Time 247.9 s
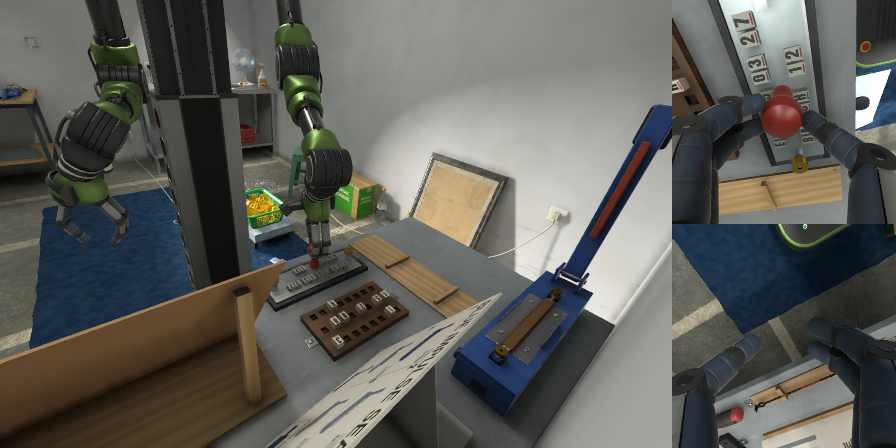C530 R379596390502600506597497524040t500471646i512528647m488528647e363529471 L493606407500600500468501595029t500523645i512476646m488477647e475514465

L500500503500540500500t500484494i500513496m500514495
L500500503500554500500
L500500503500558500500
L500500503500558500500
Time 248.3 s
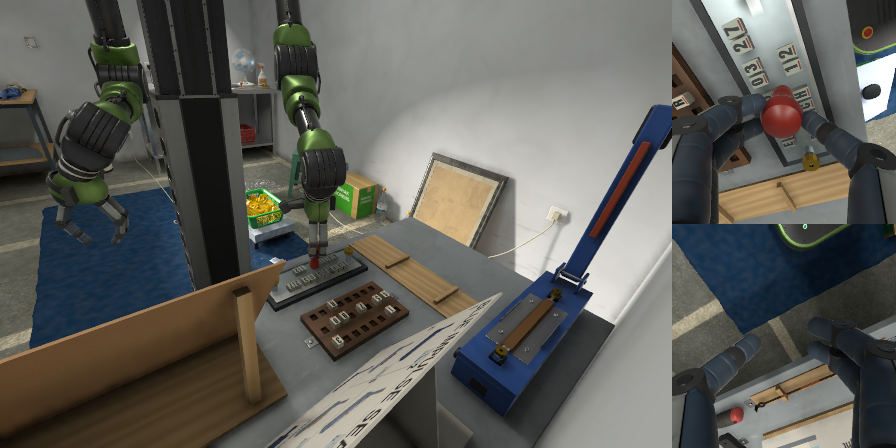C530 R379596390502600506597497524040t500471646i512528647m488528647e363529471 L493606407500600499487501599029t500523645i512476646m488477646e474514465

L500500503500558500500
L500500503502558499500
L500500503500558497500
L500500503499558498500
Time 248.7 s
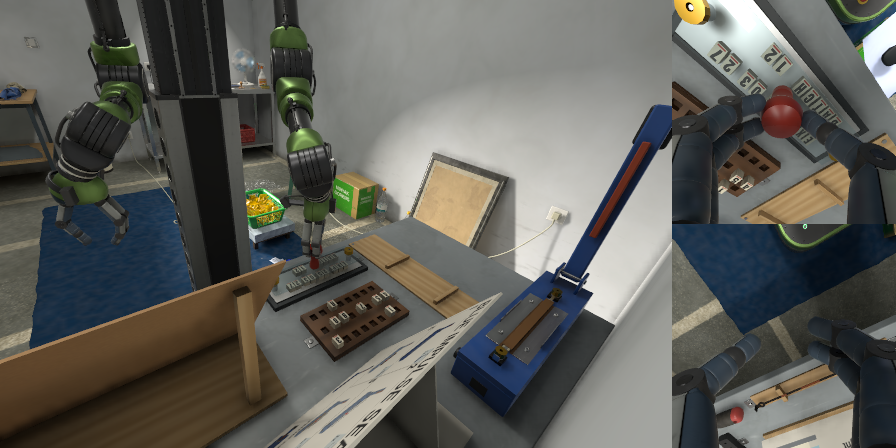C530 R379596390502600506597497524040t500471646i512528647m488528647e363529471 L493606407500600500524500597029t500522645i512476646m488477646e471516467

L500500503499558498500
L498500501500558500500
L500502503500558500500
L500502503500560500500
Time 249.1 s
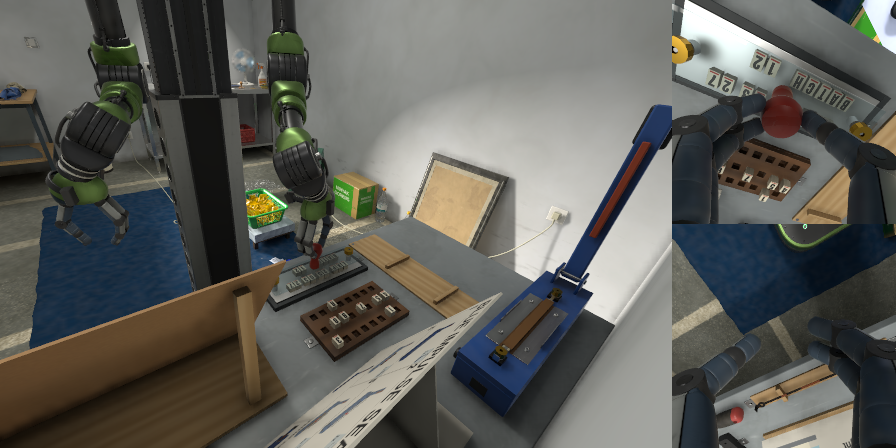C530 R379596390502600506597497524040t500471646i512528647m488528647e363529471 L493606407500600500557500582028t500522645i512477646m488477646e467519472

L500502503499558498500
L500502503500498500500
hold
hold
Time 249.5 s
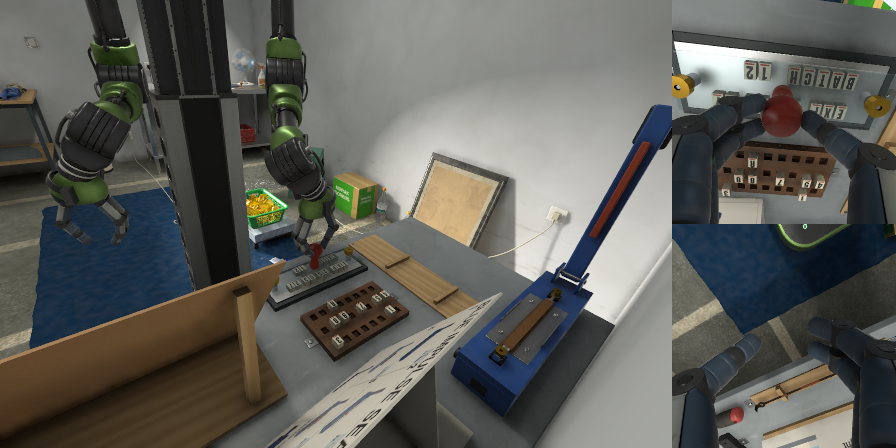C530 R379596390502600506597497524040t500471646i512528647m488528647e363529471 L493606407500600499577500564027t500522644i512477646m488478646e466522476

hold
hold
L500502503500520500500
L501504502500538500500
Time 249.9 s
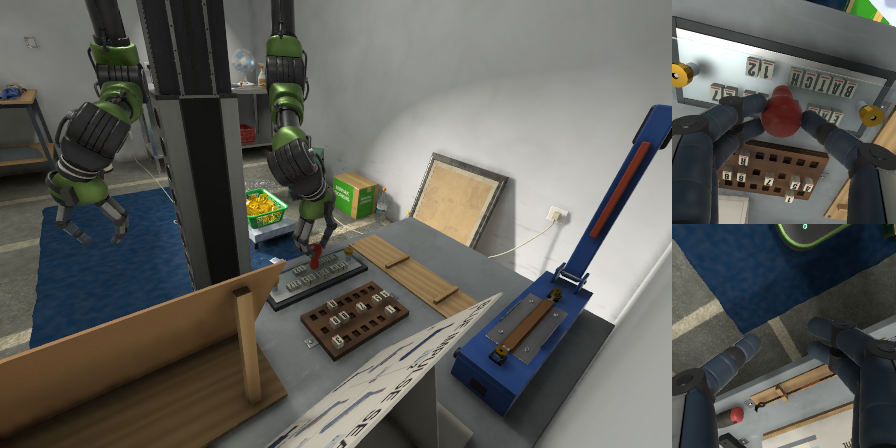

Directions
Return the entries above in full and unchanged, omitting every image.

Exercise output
Time 247.9 s
C530 R379596390502600506597497524040t500471646i512528647m488528647e363529471 L493606407500600500468501595029t500523645i512476646m488477647e475514465

L500500503500540500500t500484494i500513496m500514495
L500500503500554500500
L500500503500558500500
L500500503500558500500
Time 248.3 s
C530 R379596390502600506597497524040t500471646i512528647m488528647e363529471 L493606407500600499487501599029t500523645i512476646m488477646e474514465

L500500503500558500500
L500500503502558499500
L500500503500558497500
L500500503499558498500
Time 248.7 s
C530 R379596390502600506597497524040t500471646i512528647m488528647e363529471 L493606407500600500524500597029t500522645i512476646m488477646e471516467

L500500503499558498500
L498500501500558500500
L500502503500558500500
L500502503500560500500
Time 249.1 s
C530 R379596390502600506597497524040t500471646i512528647m488528647e363529471 L493606407500600500557500582028t500522645i512477646m488477646e467519472

L500502503499558498500
L500502503500498500500
hold
hold
Time 249.5 s
C530 R379596390502600506597497524040t500471646i512528647m488528647e363529471 L493606407500600499577500564027t500522644i512477646m488478646e466522476

hold
hold
L500502503500520500500
L501504502500538500500
Time 249.9 s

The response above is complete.